The bitter takeover battle for Barbados beverage maker Banks Holdings Limited (BHL), which has pitted T&T conglomerate ANSA McAL Limited against Brazilian beverages giant Ambev, has taken another twist.
A Barbados court has granted a temporary injunction to ANSA McAL blocking the sale of BHL. ANSA McAL has until November 11 to raise objections to the sale of the company.
Attorney for BHL Barry Gale QC is warning, however, that the move will have implications for the company and shareholders.
“The agreement in question requires that any dispute should be resolved through arbitration. And not just arbitration in Barbados but arbitration in Miami, applying New York law,” he said during a media conference in Barbados where BHL officials reacted to the filing of the injunction.
“So the goal we have in those circumstances to commence arbitration in a foreign jurisdiction, which could be very expensive, protracted to the company and certainly not in the interest of shareholders, particularly in the environment of a competing ongoing bidding process, because the effect of that would be, as we’ve now seen from the court order, to bring everything to a stop, resulting that shareholders who are anxiously looking forward perhaps to a premium, a substantial premium on their shares, may not reap the benefits of the offers that are presently on the table,” Gale said.
ANSA McAL said in a statement that the injunction means that until November 11, no one will be allowed to solicit or negotiate the purchase or sale of BHL shares.
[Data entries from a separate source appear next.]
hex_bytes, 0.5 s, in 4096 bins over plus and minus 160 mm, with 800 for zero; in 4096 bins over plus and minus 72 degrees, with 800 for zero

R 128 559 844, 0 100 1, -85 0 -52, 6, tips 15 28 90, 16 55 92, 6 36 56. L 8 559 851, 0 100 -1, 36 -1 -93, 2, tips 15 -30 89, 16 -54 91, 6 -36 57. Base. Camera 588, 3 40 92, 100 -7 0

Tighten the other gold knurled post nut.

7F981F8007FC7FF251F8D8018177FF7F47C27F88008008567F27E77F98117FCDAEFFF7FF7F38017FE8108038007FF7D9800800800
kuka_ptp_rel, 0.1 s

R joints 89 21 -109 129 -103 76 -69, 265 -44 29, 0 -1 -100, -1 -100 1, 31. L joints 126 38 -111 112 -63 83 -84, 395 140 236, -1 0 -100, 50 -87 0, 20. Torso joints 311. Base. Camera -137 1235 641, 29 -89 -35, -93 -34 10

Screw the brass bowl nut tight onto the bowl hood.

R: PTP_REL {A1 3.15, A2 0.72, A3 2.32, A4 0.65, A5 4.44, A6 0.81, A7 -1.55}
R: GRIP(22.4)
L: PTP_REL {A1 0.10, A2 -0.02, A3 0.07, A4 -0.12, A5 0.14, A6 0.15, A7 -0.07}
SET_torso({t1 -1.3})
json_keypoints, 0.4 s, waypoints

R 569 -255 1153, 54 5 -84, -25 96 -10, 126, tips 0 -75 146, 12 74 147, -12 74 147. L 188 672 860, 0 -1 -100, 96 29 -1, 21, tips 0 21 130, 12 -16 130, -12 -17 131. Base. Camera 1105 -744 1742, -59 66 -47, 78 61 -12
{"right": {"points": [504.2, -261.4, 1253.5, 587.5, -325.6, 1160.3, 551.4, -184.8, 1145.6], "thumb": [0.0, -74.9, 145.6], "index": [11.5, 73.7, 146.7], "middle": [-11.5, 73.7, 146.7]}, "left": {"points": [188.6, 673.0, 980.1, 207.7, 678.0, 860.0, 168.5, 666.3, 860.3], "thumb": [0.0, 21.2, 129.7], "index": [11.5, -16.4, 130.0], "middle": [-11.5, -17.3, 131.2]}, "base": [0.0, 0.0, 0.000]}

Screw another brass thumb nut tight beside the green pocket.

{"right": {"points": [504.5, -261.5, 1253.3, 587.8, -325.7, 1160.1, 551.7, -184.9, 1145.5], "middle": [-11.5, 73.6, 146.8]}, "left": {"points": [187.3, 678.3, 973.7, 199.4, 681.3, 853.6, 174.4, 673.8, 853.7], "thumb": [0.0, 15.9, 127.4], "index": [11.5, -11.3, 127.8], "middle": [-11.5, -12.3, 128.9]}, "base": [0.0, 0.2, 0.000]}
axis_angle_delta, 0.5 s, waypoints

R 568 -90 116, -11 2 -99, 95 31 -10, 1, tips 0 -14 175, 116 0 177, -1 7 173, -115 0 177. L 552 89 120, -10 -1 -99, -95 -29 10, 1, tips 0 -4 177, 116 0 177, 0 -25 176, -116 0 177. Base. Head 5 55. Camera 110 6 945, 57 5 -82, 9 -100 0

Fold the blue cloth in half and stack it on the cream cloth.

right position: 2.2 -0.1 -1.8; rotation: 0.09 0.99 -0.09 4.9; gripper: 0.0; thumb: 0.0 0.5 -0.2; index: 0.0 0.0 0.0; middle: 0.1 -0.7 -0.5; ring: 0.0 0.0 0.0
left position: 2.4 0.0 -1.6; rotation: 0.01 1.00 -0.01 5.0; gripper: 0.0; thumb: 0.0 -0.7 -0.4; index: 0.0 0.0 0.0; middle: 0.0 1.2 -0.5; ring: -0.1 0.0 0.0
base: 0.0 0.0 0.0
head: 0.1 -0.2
With the court order, ANSA McAL (Barbados) Ltd is now free to contest the 2010 agreement made between BHL and Ambev subsidiary SLU Beverages Ltd, “in the interest of all shareholders.”
CEO of ANSA McAL (Barbados) Limited, Nicholas Mouttet, said the company was keen to avoid any unnecessary delays in the takeover process and had asked the court for a short interim injunction period and an early hearing to limit inconvenience to shareholders.
The court’s restraining order states that BHL is not allowed to act on two of the provisions of the Convertible Debt Purchase Agreement dated June 24, 2010 which was made between BHL, Latin Capital Fund 1, LP and SLU Beverages Ltd.
The court named these two provisions as Article 6.2(b), “which provides for certain pre-emptive rights in respect of the unissued share capital of the Defendant”; and Article 8, “which provides for the mandatory repurchase or redemption by the Defendant of the common shares issued pursuant to the said agreement.”
The injunction also ordered that “all bidding and other activities…related to the pending offer and take-over bids submitted by the bidding parties shall forthwith cease; and…the bidding parties shall be and are hereby restrained from taking up and paying for any shares that may have been tendered to their respective bids and not previously withdrawn.”
BHL has been warned by the court that if it disobeys the order, “you and any of your directors may be held to be in contempt of court and may be imprisoned, fined or have your assets seized.”